Clinic A handed you four candidate lenses. Clinic B handed you four more. This one hands you nothing — eleven lenses, six live cases, and the discipline to pick cold is the entire game now.
Run the roll call: L01 dominance test — wins no matter what they do. L02 value the matrix — model their objective, not yours. L03 iterated dominance — cross off what a rational opponent would never do. L04 best response & Nash — the stable pair when nobody has a dominant move. L05 coordination & focal points — when the fight is agreeing, not winning. L06 sequential games & backward induction — someone moves first, the other reacts. L07 commitment & credibility — giving up your own options on purpose. L08 repeated games — the shadow of the future and tit-for-tat. L09 signaling & screening — one side knows more, and either proves it or designs a menu. L10 bargaining & BATNA/ZOPA — your power is your walk-away. L11 mechanism design — you don't play the game, you write its rules.
Below are six situations from your real world, stripped of their labels, drawn from the same live decisions in DECISIONS.md. Three lean on the newest tools. Two are cumulative — the correct lens could be any of the eleven, and the wrong answers on offer are the ones people reach for out of habit. One is a trap: a shape that looks like a deal to be split but isn't one at all. Diagnose first. Solving is the easy part once you've named the shape correctly.
Your particular consult price sits well above what three other clinics in Porto Alegre charge — and instead of just asserting quality, you publish your real GTR and complication rates on your site for anyone to check before they book.
Which lens?
A health-plan administrator offers to add your practice to their network — but before naming a number, you first tally what you already bill self-pay for that same volume, because that's what you'd keep doing if this negotiation goes nowhere.
Which lens?
You pay referring physicians a flat fee per patient they send, no matter whether that patient shows up for a consult — and lately the referrals have skewed toward padded, low-acuity leads chasing the fee rather than genuine cases.
Which lens fixes this?
You publish, in writing, on the SlideCraft pricing page: Expert-tier subscribers keep their $59 rate for life, even after list price rises — and you deliberately make it a public promise, not a quiet internal policy, so you can't walk it back later without visibly breaking your word.
Which lens, now that all eleven are in play?
You raise your Google Ads bid on your shared keyword and leave it running, visible, at the top of the results all month — before the rival clinic sets its own bid for the period — counting on them anchoring their number off whatever they see sitting above them.
Which lens?
A prospective device sponsor for the skull-base course tells you, plainly, that their entire regional marketing line for this quarter is capped at R$12,000 — full stop, no exceptions. You already hold a signed offer from another sponsor for R$18,000.
Which lens?
| If you catch yourself thinking… | Reach for |
|---|---|
| "Wait — which of the first eight tells was this again?" | Clinics A (L01–04) & B (L05–08) hold those fingerprints — this page only adds L09–11 |
| "I know something they don't — words alone won't prove it" | Signaling (L09) — take the costly, hard-to-fake action |
| "They know something I don't — I need them to sort themselves" | Screening (L09) — design the menu, let them self-select |
| "The first question isn't what I want — it's what I get if we don't agree" | Bargaining & BATNA/ZOPA (L10) — find floor, ceiling, surplus |
| "My floor sits above their ceiling — no price beats both outside options" | No ZOPA (L10) — take your BATNA and walk |
| "I'm not really a player here — I get to write the rules" | Mechanism design (L11) — redesign so honest is each player's best move |
Eleven lenses are useless if you can't tell, cold, which one a live situation needs. The tool was never the hard part — recognising the shape before you reach for anything is. That recognition is the actual course.

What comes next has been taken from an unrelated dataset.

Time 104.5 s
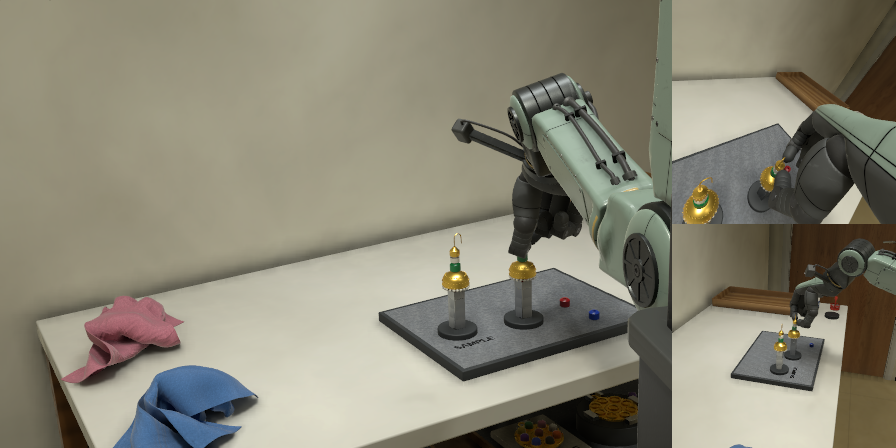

Do this before you next solve anything. Open DECISIONS.md, pick a row from Live Now or Recurring — the payer matrix, the sponsorship ask, the referral incentive redesign, whichever is most live this week. Before reaching for any matrix, write one line: which of the eleven lenses is it? Not a category from this page — from the whole arc.
Then say why in a sentence, solve it, act on it, and move the row to Resolved once it plays out. Write the REVIEW-*.md — predicted outcome vs. actual, and what the matrix got wrong. That back-half honesty is what turns eleven quiz lenses into one working instinct.